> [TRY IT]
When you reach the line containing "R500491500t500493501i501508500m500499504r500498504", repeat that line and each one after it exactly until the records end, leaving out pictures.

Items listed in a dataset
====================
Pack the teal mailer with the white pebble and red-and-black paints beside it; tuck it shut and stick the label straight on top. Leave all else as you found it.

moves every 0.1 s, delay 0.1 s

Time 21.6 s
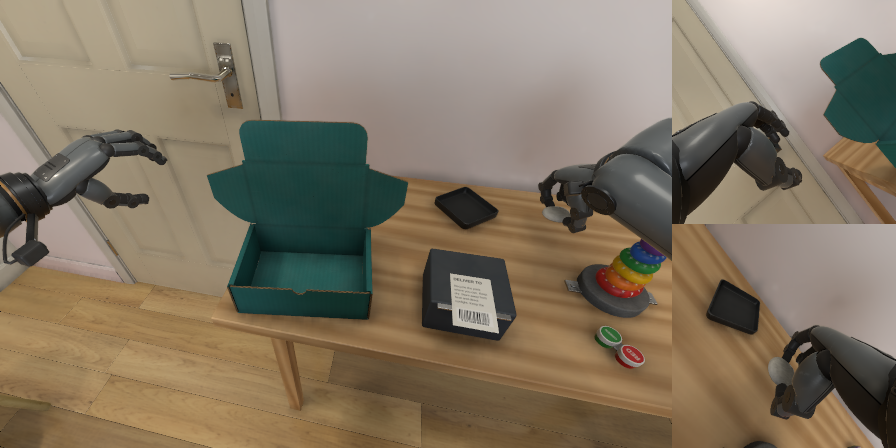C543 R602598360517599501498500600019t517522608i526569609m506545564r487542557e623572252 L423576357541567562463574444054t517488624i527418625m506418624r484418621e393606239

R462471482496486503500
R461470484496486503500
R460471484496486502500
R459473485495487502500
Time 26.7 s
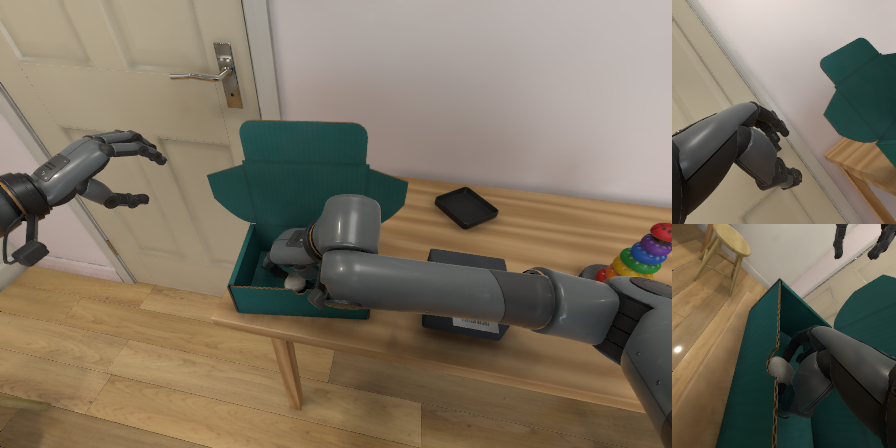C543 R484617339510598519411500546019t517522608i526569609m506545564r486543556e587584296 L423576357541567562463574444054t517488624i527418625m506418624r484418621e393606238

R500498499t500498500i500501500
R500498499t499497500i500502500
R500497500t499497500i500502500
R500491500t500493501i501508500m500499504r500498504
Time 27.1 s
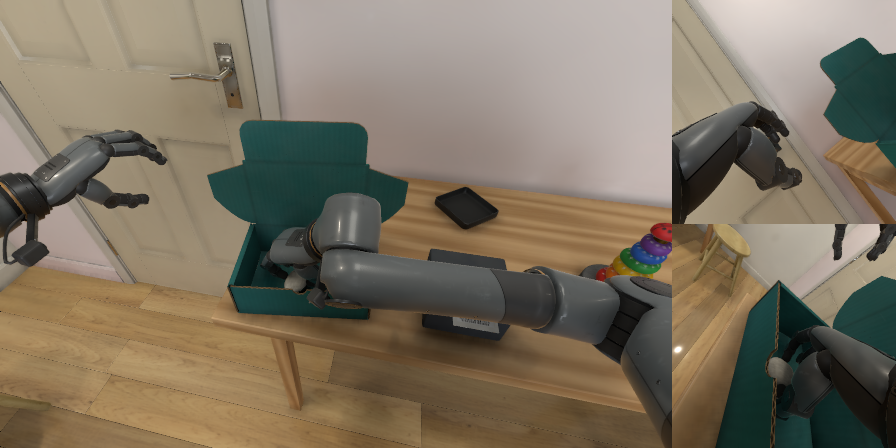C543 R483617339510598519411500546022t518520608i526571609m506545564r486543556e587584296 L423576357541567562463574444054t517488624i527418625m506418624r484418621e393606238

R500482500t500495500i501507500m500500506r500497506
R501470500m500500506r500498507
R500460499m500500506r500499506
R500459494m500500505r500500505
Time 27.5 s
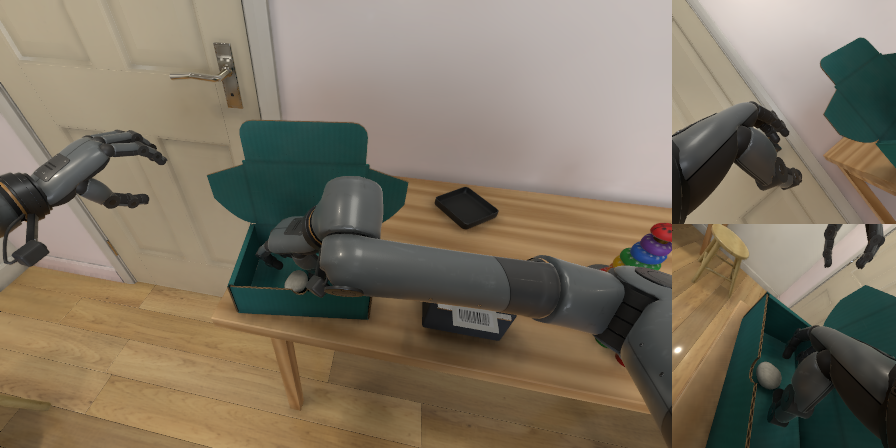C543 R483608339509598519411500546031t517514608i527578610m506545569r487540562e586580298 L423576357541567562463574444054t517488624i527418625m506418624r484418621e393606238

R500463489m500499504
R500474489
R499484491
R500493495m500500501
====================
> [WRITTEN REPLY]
R500491500t500493501i501508500m500499504r500498504
Time 27.1 s
C543 R483617339510598519411500546022t518520608i526571609m506545564r486543556e587584296 L423576357541567562463574444054t517488624i527418625m506418624r484418621e393606238

R500482500t500495500i501507500m500500506r500497506
R501470500m500500506r500498507
R500460499m500500506r500499506
R500459494m500500505r500500505
Time 27.5 s
C543 R483608339509598519411500546031t517514608i527578610m506545569r487540562e586580298 L423576357541567562463574444054t517488624i527418625m506418624r484418621e393606238

R500463489m500499504
R500474489
R499484491
R500493495m500500501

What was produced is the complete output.